FedEx is closing offices and parking aircrafts to deal with revenue for the first fiscal quarter, which was below expectations due to declining package volumes moving around the world.
CEO Raj Subramaniam said in a press release that he is cutting costs, freezing hiring and closing 90 FedEx offices, along with parking some cargo aircrafts. The company will cut Sunday ground operations and close five corporate offices.
The company said in the release results from its biggest unit Express had been curbed by macroeconomic weakness in Asia and service challenges in Europe, resulting in a $500 million shortfall compared with the company forecast. FedEx Ground saw its revenue around $300 million below the company forecasts.
The company has said it is focused on boosting profit margins and streamlining operations amid higher fuel and wage costs. Package volume has declined because of a cooling-off of pandemic-era online shopping costs.
In late June, as FedEx faced some of the same issues with the decline in online commerce, officials with the company laid out some plans.

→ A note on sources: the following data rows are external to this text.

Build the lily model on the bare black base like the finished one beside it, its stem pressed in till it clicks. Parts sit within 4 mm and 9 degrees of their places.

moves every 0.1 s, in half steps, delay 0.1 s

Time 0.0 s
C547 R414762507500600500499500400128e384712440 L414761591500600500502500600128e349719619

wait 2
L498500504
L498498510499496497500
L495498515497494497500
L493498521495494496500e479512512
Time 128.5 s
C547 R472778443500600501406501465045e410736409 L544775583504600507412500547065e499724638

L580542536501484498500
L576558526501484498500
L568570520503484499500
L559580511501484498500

Read more: As eCommerce Slows, FedEx Says It Will Rely on Efficiency
“We have dealt with economic crises before,” Subramaniam said at the time. “Cycles come and go. To be very clear, we are not assuming a deep economic recession. If the economy slows down to a mild recession, we can manage through it.”
Subramaniam said in June it would be important to boost efficiency in the next few years. It would co-locate some ground and express sorting facilities and have FedEx Ground handle more packages currently handled with FedEx Express.